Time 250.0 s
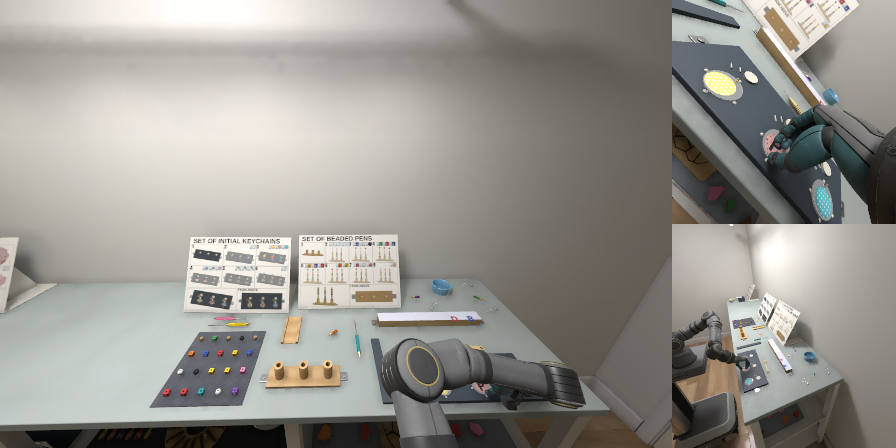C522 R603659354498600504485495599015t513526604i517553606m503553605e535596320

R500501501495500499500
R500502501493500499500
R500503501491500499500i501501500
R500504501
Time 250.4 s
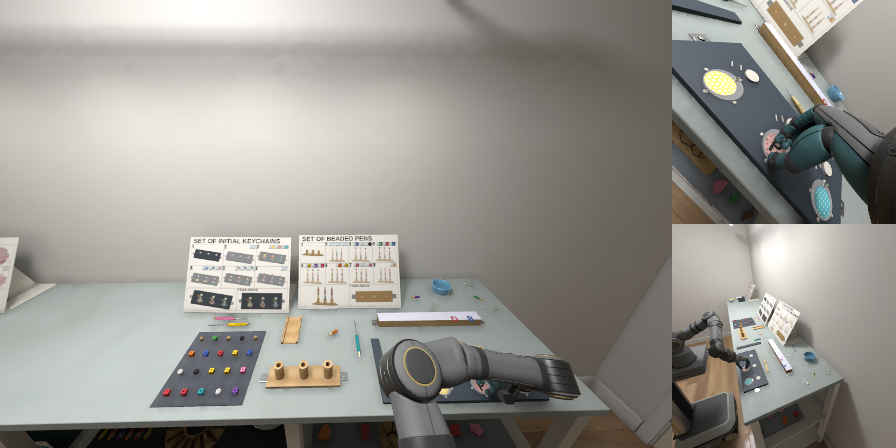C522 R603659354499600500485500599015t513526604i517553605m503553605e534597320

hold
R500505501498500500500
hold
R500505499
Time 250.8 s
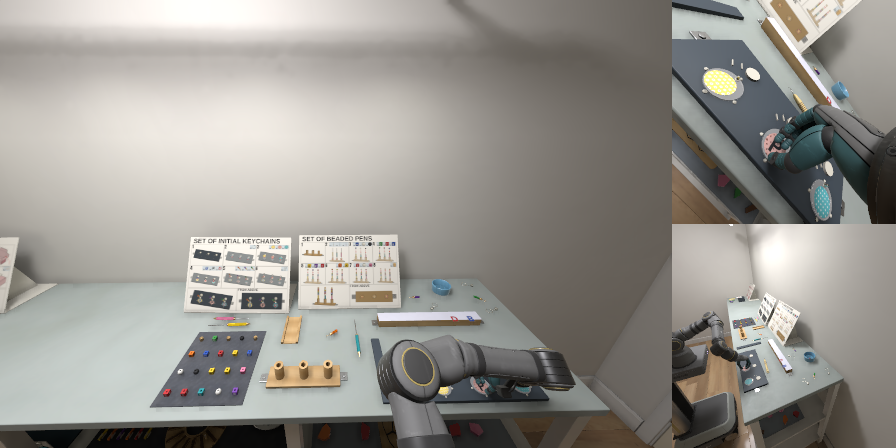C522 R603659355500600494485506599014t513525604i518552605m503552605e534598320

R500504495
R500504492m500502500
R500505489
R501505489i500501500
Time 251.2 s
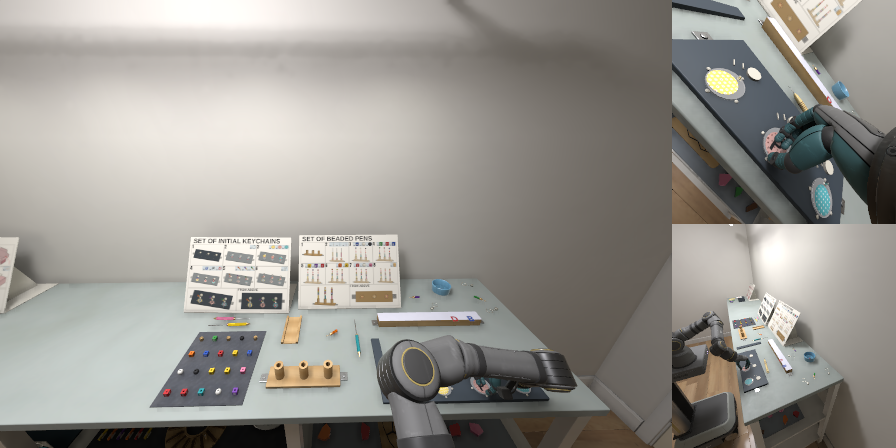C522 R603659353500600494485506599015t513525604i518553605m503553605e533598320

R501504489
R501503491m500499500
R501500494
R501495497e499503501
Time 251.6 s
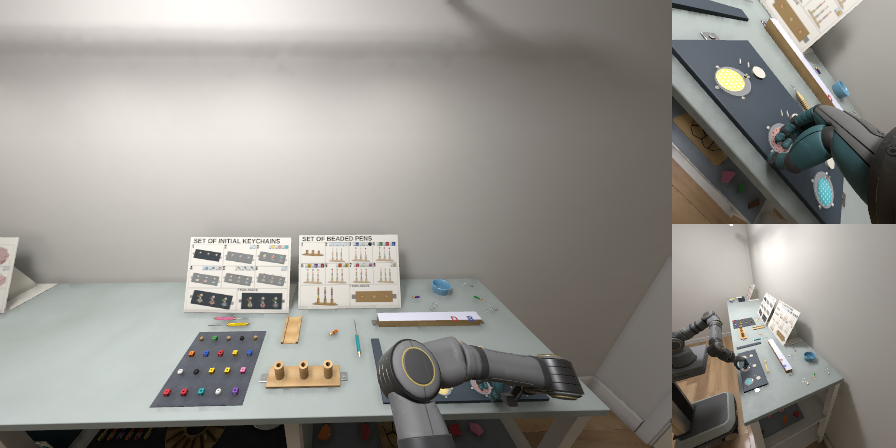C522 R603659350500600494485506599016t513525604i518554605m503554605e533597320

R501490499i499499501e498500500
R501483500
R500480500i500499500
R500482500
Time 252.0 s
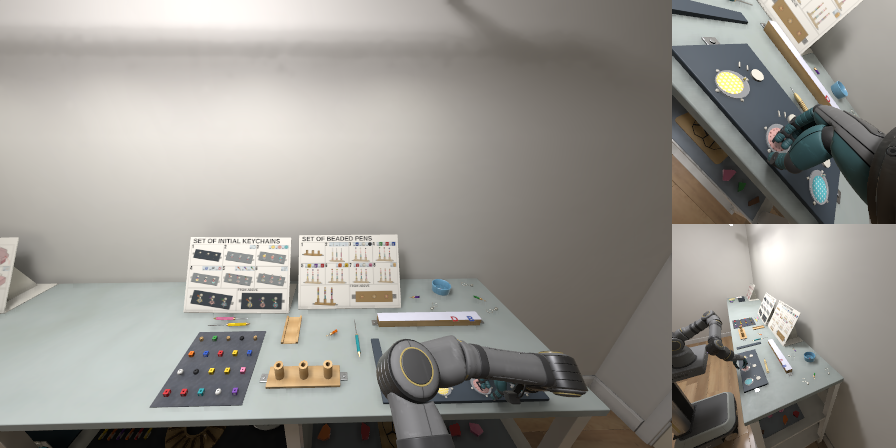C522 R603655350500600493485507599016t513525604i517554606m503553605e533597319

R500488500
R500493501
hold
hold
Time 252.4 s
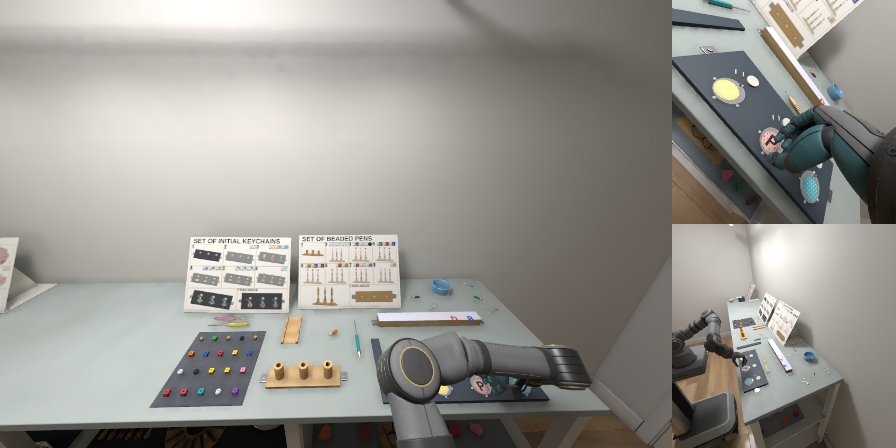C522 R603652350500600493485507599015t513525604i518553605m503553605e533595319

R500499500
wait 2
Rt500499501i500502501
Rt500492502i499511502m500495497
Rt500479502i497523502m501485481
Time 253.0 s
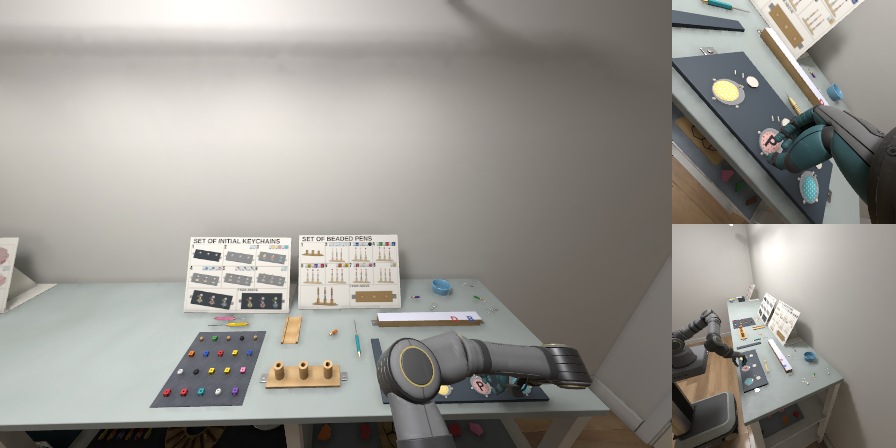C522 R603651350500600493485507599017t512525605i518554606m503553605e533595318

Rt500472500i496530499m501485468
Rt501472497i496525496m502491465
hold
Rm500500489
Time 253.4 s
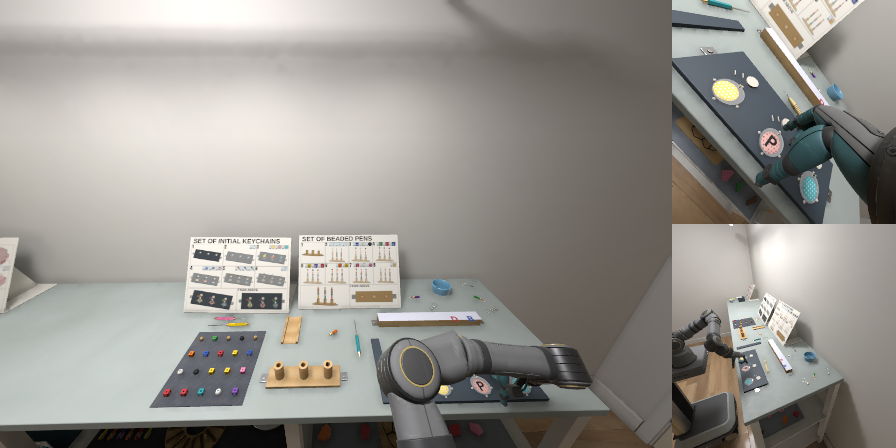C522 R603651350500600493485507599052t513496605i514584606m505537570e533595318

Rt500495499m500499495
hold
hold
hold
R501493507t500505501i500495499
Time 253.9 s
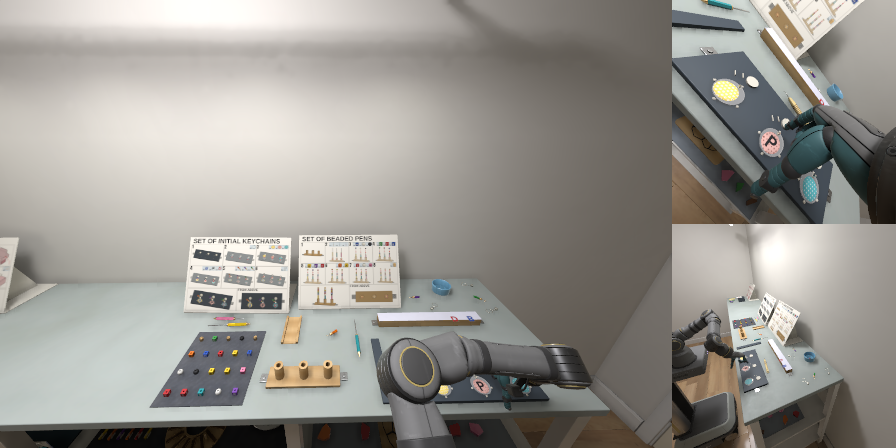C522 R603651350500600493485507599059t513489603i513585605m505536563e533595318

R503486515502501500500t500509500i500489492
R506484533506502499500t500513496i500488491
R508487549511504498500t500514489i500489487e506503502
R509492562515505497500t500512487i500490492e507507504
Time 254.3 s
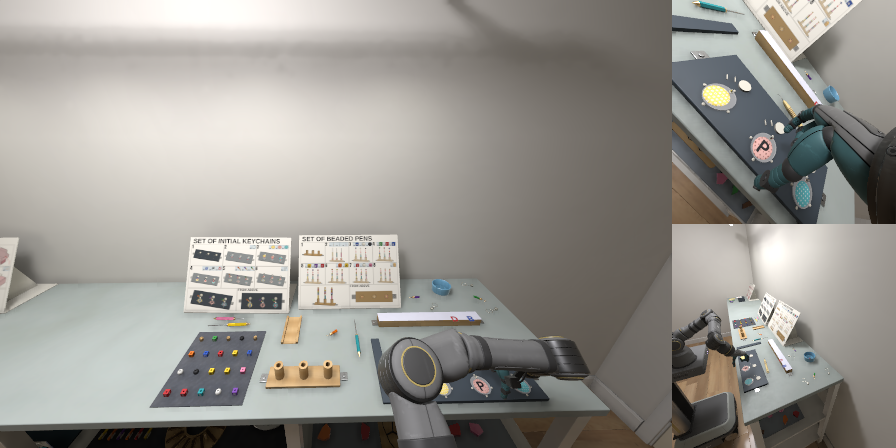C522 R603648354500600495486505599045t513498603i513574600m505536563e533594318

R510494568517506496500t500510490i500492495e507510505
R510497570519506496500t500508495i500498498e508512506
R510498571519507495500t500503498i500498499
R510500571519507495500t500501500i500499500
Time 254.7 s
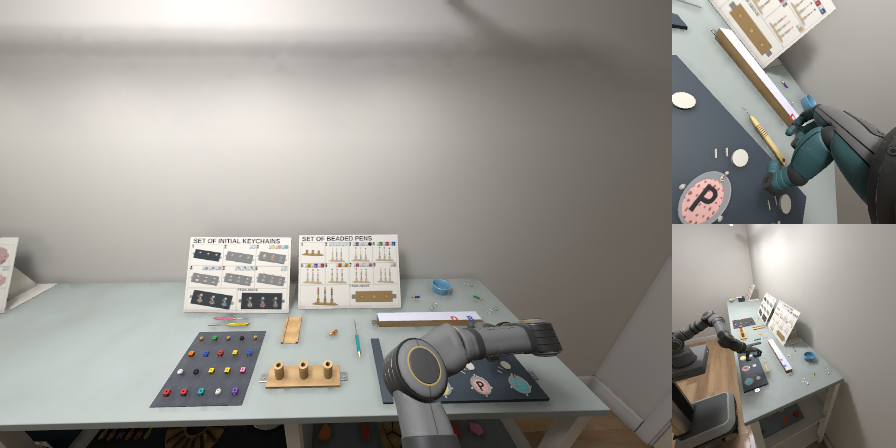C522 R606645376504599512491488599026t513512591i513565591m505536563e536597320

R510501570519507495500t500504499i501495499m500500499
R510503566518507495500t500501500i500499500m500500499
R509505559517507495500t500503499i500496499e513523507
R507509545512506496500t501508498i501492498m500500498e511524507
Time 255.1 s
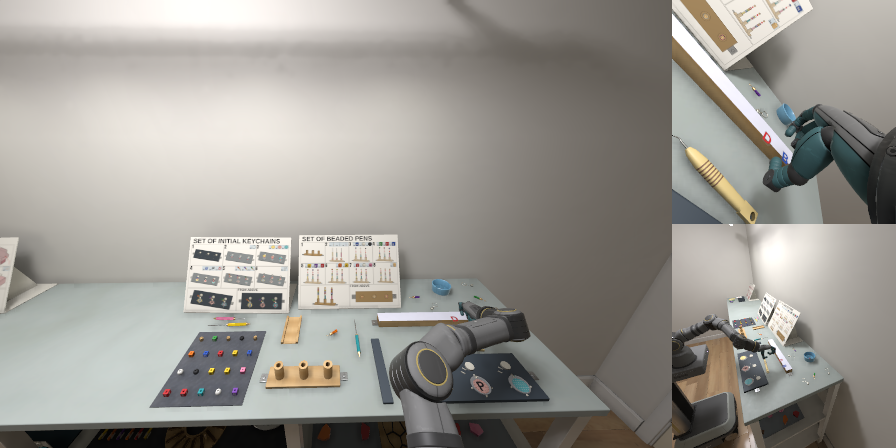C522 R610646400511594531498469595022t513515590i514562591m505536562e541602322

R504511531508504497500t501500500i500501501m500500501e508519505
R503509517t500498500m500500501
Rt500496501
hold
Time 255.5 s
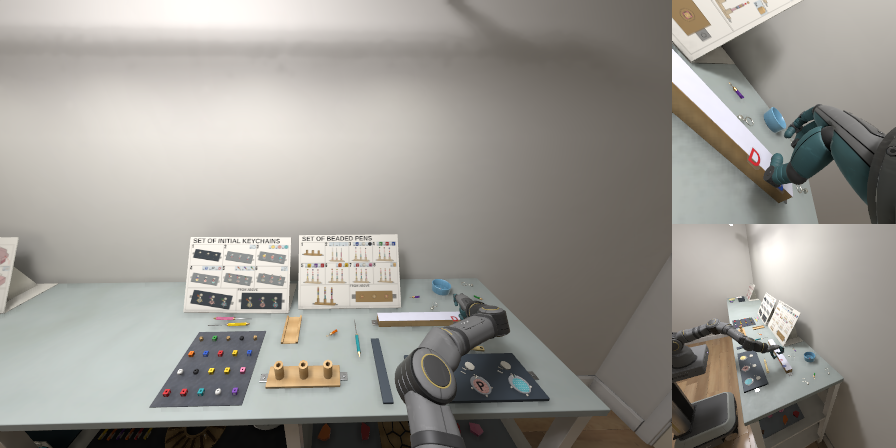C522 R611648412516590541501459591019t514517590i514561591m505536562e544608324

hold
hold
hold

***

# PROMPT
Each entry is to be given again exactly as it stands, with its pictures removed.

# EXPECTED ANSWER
Time 250.0 s
C522 R603659354498600504485495599015t513526604i517553606m503553605e535596320

R500501501495500499500
R500502501493500499500
R500503501491500499500i501501500
R500504501
Time 250.4 s
C522 R603659354499600500485500599015t513526604i517553605m503553605e534597320

hold
R500505501498500500500
hold
R500505499
Time 250.8 s
C522 R603659355500600494485506599014t513525604i518552605m503552605e534598320

R500504495
R500504492m500502500
R500505489
R501505489i500501500
Time 251.2 s
C522 R603659353500600494485506599015t513525604i518553605m503553605e533598320

R501504489
R501503491m500499500
R501500494
R501495497e499503501
Time 251.6 s
C522 R603659350500600494485506599016t513525604i518554605m503554605e533597320

R501490499i499499501e498500500
R501483500
R500480500i500499500
R500482500
Time 252.0 s
C522 R603655350500600493485507599016t513525604i517554606m503553605e533597319

R500488500
R500493501
hold
hold
Time 252.4 s
C522 R603652350500600493485507599015t513525604i518553605m503553605e533595319

R500499500
wait 2
Rt500499501i500502501
Rt500492502i499511502m500495497
Rt500479502i497523502m501485481
Time 253.0 s
C522 R603651350500600493485507599017t512525605i518554606m503553605e533595318

Rt500472500i496530499m501485468
Rt501472497i496525496m502491465
hold
Rm500500489
Time 253.4 s
C522 R603651350500600493485507599052t513496605i514584606m505537570e533595318

Rt500495499m500499495
hold
hold
hold
R501493507t500505501i500495499
Time 253.9 s
C522 R603651350500600493485507599059t513489603i513585605m505536563e533595318

R503486515502501500500t500509500i500489492
R506484533506502499500t500513496i500488491
R508487549511504498500t500514489i500489487e506503502
R509492562515505497500t500512487i500490492e507507504
Time 254.3 s
C522 R603648354500600495486505599045t513498603i513574600m505536563e533594318

R510494568517506496500t500510490i500492495e507510505
R510497570519506496500t500508495i500498498e508512506
R510498571519507495500t500503498i500498499
R510500571519507495500t500501500i500499500
Time 254.7 s
C522 R606645376504599512491488599026t513512591i513565591m505536563e536597320

R510501570519507495500t500504499i501495499m500500499
R510503566518507495500t500501500i500499500m500500499
R509505559517507495500t500503499i500496499e513523507
R507509545512506496500t501508498i501492498m500500498e511524507
Time 255.1 s
C522 R610646400511594531498469595022t513515590i514562591m505536562e541602322

R504511531508504497500t501500500i500501501m500500501e508519505
R503509517t500498500m500500501
Rt500496501
hold
Time 255.5 s
C522 R611648412516590541501459591019t514517590i514561591m505536562e544608324

hold
hold
hold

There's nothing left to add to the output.